WTW off to ‘solid start’ with largest hiring spree since 2019
Global re/insurance broker WTW (Willis Towers Watson) scooped up talent from the market “at fastest rate since 2019” and made significant progress towards cost savings from transformation in the first three months of the year, the company’s Q1 earnings report has revealed.
WTW’s hiring activity in the first quarter of 2022 was up 23% as compared to the fourth quarter of 2021 – reaching the highest level since 2019. At the same time, its voluntary terminations in the quarter declined by 19%.
WTW chief executive officer Carl Hess (pictured) said the first quarter marked a “solid start to the year” with results “in line with expectations” and reflecting overall improved momentum across the business.
“During the quarter, we continued to make significant progress across our strategic priorities,” Hess remarked. “We launched innovative new products, hired at our fastest rate since 2019, simplified our reporting structure, and made headway on transforming our cost structure.”
Besides improving hiring and attrition to overcome some breakage seen during the integration of its failed $30 billion merger deal with Aon, the company claims to have made “significant progress” towards realising the planned $30 million of run-rate cost savings from transformation initiatives in 2022.

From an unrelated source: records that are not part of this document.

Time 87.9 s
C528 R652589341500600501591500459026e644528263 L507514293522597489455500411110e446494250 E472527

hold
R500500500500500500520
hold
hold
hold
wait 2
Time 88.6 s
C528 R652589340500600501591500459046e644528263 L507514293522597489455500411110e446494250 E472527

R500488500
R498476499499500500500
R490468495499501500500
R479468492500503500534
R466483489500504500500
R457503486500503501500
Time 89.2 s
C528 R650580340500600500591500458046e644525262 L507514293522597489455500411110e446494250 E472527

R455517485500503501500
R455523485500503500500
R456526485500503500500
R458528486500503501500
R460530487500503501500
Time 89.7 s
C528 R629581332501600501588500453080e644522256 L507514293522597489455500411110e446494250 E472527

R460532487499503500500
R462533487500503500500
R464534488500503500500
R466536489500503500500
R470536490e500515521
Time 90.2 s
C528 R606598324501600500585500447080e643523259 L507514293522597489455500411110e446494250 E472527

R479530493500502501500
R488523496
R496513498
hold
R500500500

The transformation programme has generated an incremental $16 million in total run-rate savings in the quarter, the company said, while incurring $11 million in restructuring charges and $3 million in capital expenditures.
WTW has reported a 3% decline in total revenue ($2.16 billion) for the first quarter of 2022, compared with $2.23 billion for the same period in the prior year. However, saw a 2% increase on an organic basis.

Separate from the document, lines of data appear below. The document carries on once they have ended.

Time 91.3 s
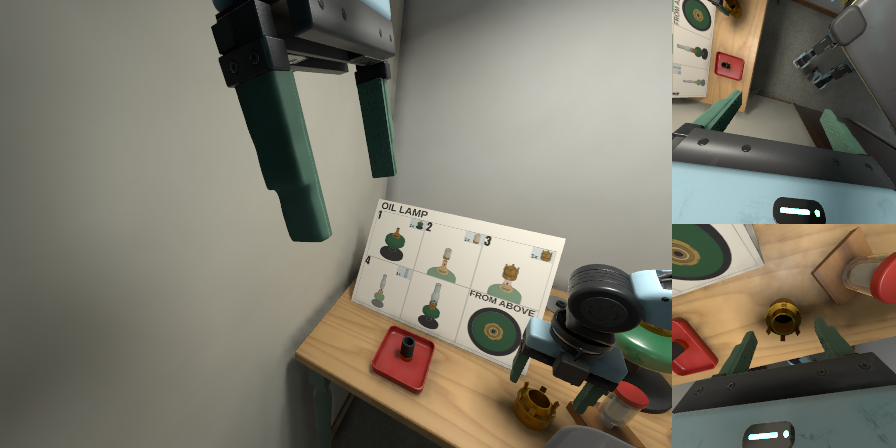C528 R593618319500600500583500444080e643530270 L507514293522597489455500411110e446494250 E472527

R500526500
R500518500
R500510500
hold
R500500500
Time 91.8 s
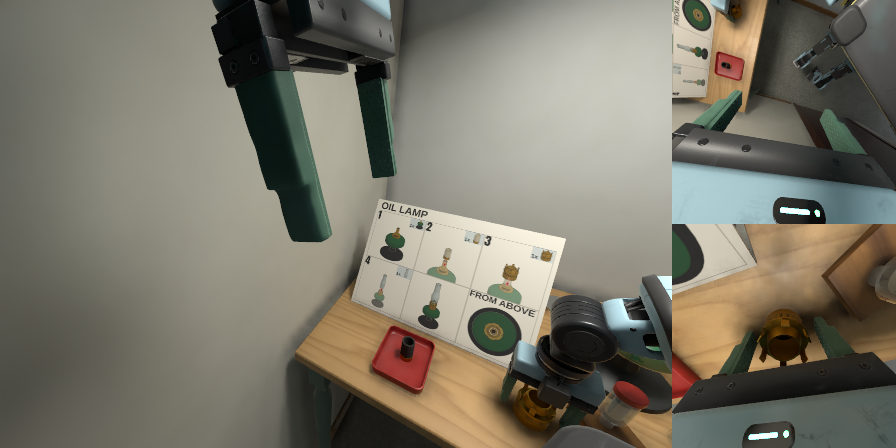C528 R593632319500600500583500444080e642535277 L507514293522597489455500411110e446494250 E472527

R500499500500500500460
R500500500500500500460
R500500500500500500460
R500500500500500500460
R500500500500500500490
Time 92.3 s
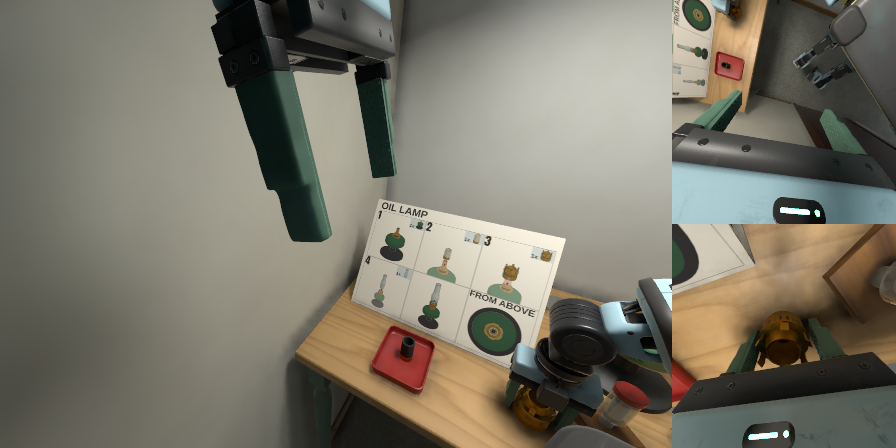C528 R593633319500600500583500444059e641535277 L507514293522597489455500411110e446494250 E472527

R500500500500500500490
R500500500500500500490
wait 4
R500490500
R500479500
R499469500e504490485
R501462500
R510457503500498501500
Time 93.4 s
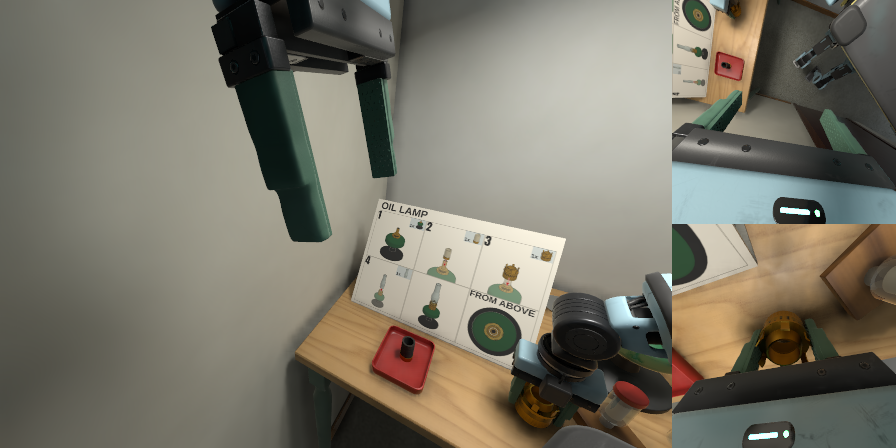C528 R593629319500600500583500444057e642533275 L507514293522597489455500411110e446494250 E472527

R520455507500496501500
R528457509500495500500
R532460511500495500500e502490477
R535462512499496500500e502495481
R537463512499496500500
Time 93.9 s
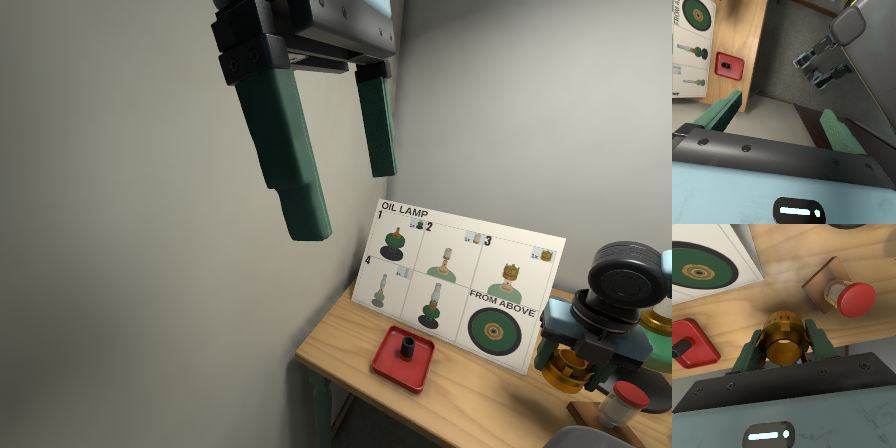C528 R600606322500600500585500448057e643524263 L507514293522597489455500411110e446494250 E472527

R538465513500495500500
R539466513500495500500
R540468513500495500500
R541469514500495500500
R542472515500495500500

Adjusted EBITDA for Q1 was $518 million, up 6% compared to Adjusted EBITDA of $488 million in the prior-year first quarter.
In March, WTW announced its intention to transfer ownership of its Russian subsidiary to local management, who will operate independently in the Russian market.
Upon deconsolidating, WTW recorded a non-cash loss on disposal of $57 million, and a non-cash impairment charge of $81 million related to its Russian business during the quarter.
WTW repurchased 9.9 million shares for $2.3 billion, achieving the $4 billion near-term share repurchase target set at Investor Day.
“Going forward, we believe we are well-positioned for success, with our industry-leading solutions and teams helping our clients address their most pressing needs in a volatile economic environment,” Hess said.
“We believe we remain on track to achieve our 2022 financial targets and are confident in our ability to deliver on our long-term goals for the benefit of all our stakeholders,” he concluded.